Response to Comment 1: On August 29, 2005, Hurricane Katrina caused substantial damage to the Company’s business, property, operations, and facilities located in Mississippi and Louisiana. As a result, the Company’s predecessor in interest, Northrop Grumman Corporation, submitted a claim to its insurance providers, including FM Global, totaling $886 million. This amount consisted of period costs ($216 million), lost profits ($387 million), and replacement costs for capital assets destroyed during the storm ($283 million). Through 2011, the Company received insurance recovery payments totaling $497.5 million.

During 2013, the Company received a cash payment of $180 million in settlement of its remaining outstanding Katrina insurance claims. As the Company’s cumulative insurance recoveries were less than its total claim, an allocation method for the recoveries was necessary in the consolidated statements of cash flows. The Company accounted for the $180 million FM Global settlement amount in its consolidated statements of cash flows by allocating to investing activities an amount proportional to the replacement


Ms. Linda Cvrkel
April 15, 2014
Page 2 of 5

costs of capital assets included in the original claim, reflecting the guidance in ASC 230-10-45-12 where receipts from disposing of property, plant and equipment, inclusive of directly related proceeds of insurance settlements, are treated as investing activities.

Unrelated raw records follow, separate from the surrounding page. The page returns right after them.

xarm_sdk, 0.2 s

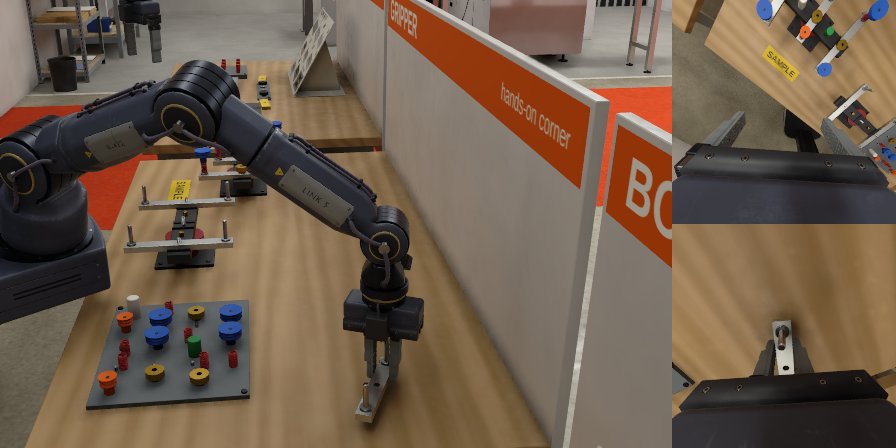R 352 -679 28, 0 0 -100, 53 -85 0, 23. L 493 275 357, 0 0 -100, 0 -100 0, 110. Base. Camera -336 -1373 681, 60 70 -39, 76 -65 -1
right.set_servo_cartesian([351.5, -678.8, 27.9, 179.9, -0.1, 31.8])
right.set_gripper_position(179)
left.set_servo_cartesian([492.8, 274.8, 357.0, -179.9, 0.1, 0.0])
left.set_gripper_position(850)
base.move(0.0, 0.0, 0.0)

This approach resulted in the classification of 32%, or $58 million, of the proceeds received from FM Global in 2013 as investing activities in the consolidated statements of cash flows. This approach is also consistent with the methodology applied by the Company’s predecessor in interest.

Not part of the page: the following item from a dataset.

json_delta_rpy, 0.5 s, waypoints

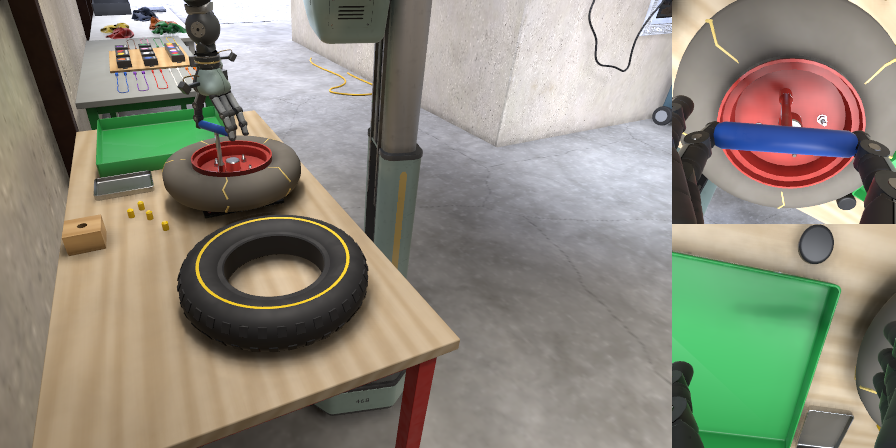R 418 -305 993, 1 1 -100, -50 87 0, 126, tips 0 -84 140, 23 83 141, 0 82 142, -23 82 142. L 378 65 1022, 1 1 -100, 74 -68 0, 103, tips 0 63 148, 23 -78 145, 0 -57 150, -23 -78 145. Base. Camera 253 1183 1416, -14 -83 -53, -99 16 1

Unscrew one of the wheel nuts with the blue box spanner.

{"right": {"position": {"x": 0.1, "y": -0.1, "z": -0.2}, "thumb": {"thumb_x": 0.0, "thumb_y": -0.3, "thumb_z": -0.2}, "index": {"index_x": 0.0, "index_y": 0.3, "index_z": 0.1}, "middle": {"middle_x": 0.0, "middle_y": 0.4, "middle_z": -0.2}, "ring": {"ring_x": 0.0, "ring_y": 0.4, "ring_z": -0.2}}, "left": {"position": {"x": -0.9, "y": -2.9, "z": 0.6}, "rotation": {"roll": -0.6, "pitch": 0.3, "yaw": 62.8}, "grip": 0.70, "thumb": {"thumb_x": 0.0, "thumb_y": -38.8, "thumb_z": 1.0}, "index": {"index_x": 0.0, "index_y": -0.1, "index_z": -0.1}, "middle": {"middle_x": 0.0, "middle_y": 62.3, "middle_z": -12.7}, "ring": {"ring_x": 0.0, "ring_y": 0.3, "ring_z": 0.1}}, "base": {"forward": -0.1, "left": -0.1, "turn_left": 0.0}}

Consistent with the Company’s disclosure in Footnote 17 - Impacts from Hurricanes, page 92, the accounting for hurricane insurance recoveries during the year ended December 31, 2013 was substantially impacted by two events: (i) the receipt of the $180 million settlement for the Company’s claim against FM Global, and (ii) the receipt of a Contracting Officer’s Final Decision (“COFD”) regarding the allowability of the Company’s Katrina-related expenditures, as well as direction regarding the apportionment of Katrina-related insurance recoveries, under the Company’s contracts with the U.S. Government for the years 2005 through 2013. For the year ended December 31, 2013, the Company recorded the impact of hurricane related matters as follows:

$180 million gain in operating income for the 2013 insurance settlement, as no insurance receivables were recognized on the Company’s consolidated statement of financial position and

$116 million reduction in operating income related to the impact on the Company’s contracts with the U.S. Government considering the COFD decision.

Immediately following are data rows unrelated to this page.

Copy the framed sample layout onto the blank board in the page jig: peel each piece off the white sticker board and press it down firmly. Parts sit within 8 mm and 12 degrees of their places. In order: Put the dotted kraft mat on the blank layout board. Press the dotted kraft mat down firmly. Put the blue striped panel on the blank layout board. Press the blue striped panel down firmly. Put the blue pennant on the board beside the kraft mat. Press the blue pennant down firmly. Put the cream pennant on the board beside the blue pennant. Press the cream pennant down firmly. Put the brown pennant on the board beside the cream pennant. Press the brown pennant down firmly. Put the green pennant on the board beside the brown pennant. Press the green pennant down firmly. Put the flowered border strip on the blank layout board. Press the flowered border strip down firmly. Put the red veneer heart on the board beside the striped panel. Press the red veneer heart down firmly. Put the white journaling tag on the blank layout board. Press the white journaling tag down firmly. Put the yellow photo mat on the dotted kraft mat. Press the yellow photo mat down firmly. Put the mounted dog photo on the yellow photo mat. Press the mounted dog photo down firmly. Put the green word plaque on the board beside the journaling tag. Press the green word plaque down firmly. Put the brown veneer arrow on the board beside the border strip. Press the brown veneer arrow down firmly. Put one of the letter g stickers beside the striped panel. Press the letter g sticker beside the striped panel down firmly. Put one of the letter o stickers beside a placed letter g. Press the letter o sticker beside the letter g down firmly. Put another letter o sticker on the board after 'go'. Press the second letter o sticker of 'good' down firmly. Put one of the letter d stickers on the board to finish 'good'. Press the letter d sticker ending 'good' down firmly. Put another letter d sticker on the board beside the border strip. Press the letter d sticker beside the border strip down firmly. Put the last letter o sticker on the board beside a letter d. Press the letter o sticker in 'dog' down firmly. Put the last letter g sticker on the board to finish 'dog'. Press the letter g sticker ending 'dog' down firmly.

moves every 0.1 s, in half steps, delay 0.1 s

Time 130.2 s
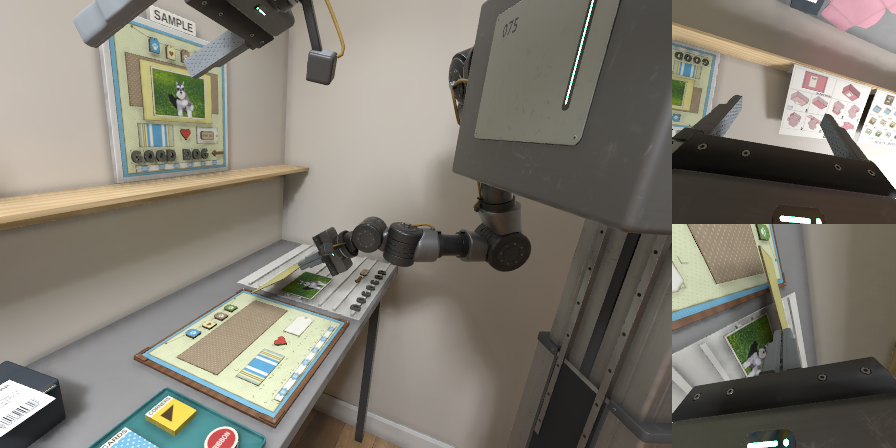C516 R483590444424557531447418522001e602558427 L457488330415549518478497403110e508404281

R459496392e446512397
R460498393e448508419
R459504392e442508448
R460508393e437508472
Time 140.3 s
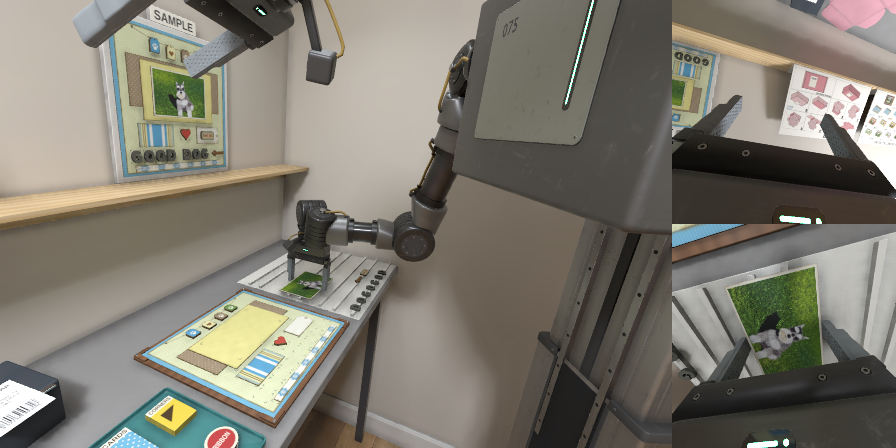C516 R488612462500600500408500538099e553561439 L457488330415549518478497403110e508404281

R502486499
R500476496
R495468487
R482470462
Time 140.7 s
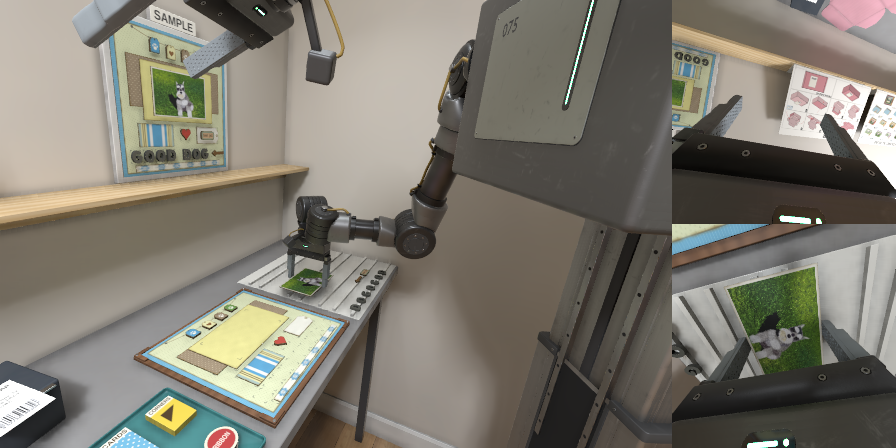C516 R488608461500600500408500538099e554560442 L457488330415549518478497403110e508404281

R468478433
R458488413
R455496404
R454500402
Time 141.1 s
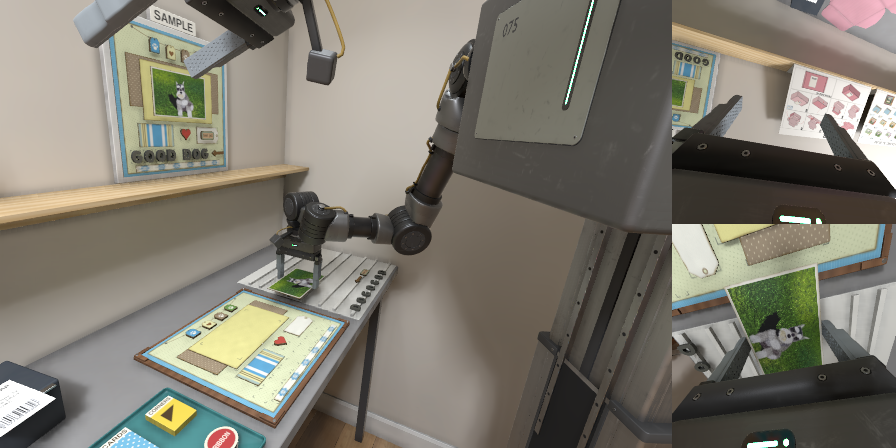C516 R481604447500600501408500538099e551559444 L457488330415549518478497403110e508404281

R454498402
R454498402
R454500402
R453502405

As a result of the accounting for hurricane insurance recoveries highlighted above and following the guidance provided by the COFD, the Company recorded a net favorable impact to operating income of $64 million for the year ended December 31, 2013.

While we believe our disclosures are in compliance with applicable requirements and provide investors with sufficient and relevant information to properly evaluate our operating results, we intend to provide modified disclosure in future filings regarding the impact to the financial statements from the Company’s accounting for hurricane insurance recoveries. To illustrate how we expect our future filings to include such revised disclosures, we have provided below proposed sample disclosure for the quarterly period ending March 31, 2014:


Financial Statements
Notes to Consolidated Financial Statements
Note 17 - Impacts from Hurricanes

In August 2005, the Company's Ingalls operations were significantly impacted by Hurricane Katrina, and the Company's shipyards in Louisiana and Mississippi sustained significant windstorm damage from the hurricane. As a result of the storm, the Company incurred costs to replace or repair destroyed or damaged assets, suffered losses under its contracts, and incurred substantial costs to clean up and recover its operations. At the time of the storm, the Company had an insurance program that provided coverage for, among other things, property damage, business interruption impact on net profitability, and costs associated with clean-up and recovery. The Company recovered a portion of its Hurricane Katrina claim from certain of its participating program insurers in prior periods. In 2013, the Company resolved litigation against its remaining insurer, Factory Mutual Insurance Company ("FM Global"), arising out of a disagreement concerning the coverage of certain losses related to Hurricane Katrina. Under the settlement agreement with FM Global, FM Global made a cash payment of $180 million to the Company and the Company agreed to release its claim against FM Global, resulting in a total recovery from the Company's insurers of $677.5 million for its Hurricane Katrina claim. The $180 million was recorded as an insurance recovery gain in operating income.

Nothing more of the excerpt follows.